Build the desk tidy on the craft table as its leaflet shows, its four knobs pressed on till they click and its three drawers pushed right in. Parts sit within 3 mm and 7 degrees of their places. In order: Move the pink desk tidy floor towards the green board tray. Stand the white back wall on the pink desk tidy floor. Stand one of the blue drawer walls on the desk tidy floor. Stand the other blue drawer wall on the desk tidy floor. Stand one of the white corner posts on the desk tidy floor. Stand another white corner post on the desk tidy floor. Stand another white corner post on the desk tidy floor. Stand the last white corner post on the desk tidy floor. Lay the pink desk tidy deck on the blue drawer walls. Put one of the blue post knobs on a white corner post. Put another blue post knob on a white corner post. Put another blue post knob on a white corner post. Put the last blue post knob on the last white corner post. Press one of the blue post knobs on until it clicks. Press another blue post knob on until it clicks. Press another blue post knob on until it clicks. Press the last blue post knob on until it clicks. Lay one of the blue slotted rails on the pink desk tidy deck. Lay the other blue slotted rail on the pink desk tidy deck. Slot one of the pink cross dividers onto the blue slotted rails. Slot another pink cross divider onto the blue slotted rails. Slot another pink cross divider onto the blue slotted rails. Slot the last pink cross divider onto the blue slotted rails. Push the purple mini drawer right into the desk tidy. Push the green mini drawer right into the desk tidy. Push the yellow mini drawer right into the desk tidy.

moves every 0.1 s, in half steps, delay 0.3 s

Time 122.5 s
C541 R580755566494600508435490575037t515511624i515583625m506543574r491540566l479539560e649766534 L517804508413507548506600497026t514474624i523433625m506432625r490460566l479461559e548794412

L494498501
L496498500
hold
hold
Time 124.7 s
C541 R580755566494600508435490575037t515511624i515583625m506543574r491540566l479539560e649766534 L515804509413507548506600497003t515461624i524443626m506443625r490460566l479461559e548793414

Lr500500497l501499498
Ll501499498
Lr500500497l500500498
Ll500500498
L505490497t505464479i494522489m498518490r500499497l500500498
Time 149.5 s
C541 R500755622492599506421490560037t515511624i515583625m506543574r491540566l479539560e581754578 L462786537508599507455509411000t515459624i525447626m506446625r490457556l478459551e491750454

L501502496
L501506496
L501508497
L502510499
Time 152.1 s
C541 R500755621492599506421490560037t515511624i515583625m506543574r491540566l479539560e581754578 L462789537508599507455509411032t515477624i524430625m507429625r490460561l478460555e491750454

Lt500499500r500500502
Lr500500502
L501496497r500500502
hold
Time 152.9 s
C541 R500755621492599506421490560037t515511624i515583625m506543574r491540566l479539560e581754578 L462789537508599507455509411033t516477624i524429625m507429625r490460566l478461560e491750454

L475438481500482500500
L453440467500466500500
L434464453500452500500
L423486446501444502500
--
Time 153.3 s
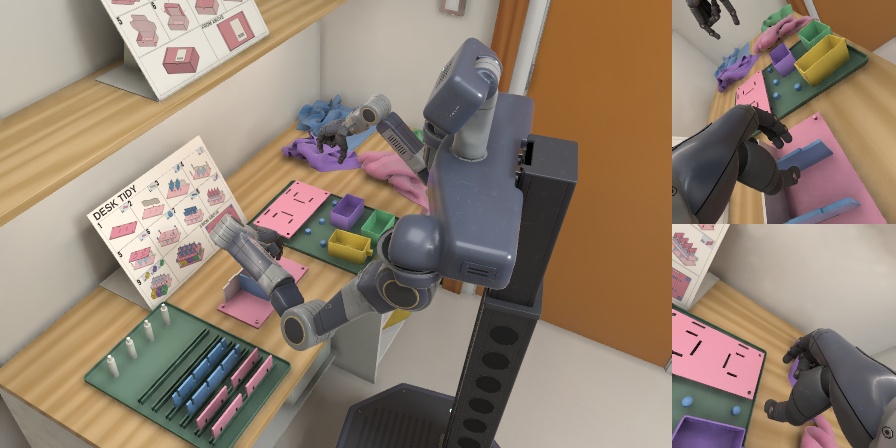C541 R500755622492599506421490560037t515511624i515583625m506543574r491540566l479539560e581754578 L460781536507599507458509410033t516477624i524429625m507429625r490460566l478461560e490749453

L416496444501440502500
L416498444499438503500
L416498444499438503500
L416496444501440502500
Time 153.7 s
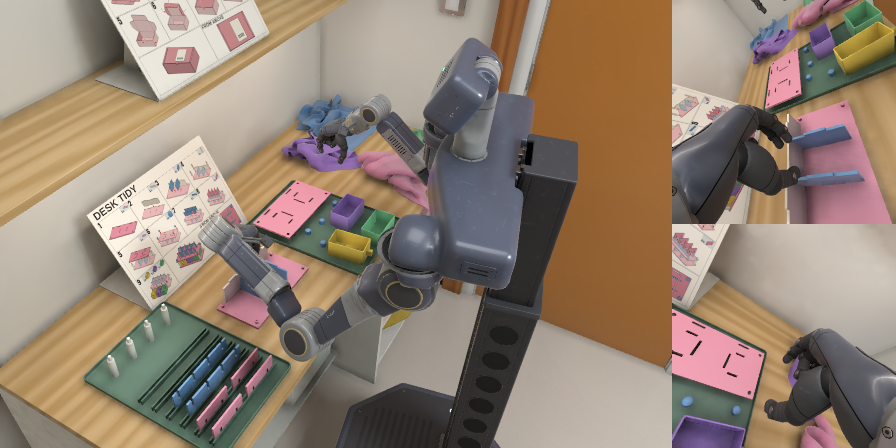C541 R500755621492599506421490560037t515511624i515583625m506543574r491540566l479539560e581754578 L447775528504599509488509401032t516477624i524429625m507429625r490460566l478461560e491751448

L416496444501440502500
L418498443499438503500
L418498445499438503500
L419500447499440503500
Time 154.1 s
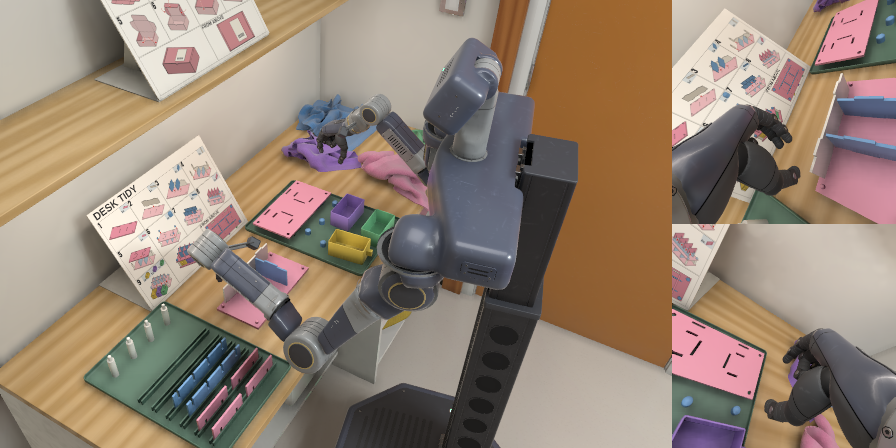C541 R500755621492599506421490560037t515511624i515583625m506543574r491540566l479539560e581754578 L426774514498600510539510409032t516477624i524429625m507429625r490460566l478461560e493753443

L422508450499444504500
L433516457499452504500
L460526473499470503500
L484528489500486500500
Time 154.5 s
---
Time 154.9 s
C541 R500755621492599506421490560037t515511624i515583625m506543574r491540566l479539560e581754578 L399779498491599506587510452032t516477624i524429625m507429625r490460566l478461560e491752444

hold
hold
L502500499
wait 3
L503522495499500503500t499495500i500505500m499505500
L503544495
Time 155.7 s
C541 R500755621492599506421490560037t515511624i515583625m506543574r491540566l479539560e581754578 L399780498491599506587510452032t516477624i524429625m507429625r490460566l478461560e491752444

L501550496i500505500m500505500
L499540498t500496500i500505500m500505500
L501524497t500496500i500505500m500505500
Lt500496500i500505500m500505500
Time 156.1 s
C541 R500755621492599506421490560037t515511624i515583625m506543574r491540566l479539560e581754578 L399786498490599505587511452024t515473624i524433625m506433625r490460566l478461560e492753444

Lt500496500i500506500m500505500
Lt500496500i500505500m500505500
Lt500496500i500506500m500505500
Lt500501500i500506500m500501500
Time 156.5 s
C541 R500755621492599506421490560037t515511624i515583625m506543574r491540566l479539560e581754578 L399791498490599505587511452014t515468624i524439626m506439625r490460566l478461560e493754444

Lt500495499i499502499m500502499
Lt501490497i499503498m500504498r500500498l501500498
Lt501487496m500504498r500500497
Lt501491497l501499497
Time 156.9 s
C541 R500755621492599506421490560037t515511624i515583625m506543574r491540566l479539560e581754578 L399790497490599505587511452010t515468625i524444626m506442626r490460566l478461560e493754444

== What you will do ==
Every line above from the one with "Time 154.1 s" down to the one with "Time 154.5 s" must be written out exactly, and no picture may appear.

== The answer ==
Time 154.1 s
C541 R500755621492599506421490560037t515511624i515583625m506543574r491540566l479539560e581754578 L426774514498600510539510409032t516477624i524429625m507429625r490460566l478461560e493753443

L422508450499444504500
L433516457499452504500
L460526473499470503500
L484528489500486500500
Time 154.5 s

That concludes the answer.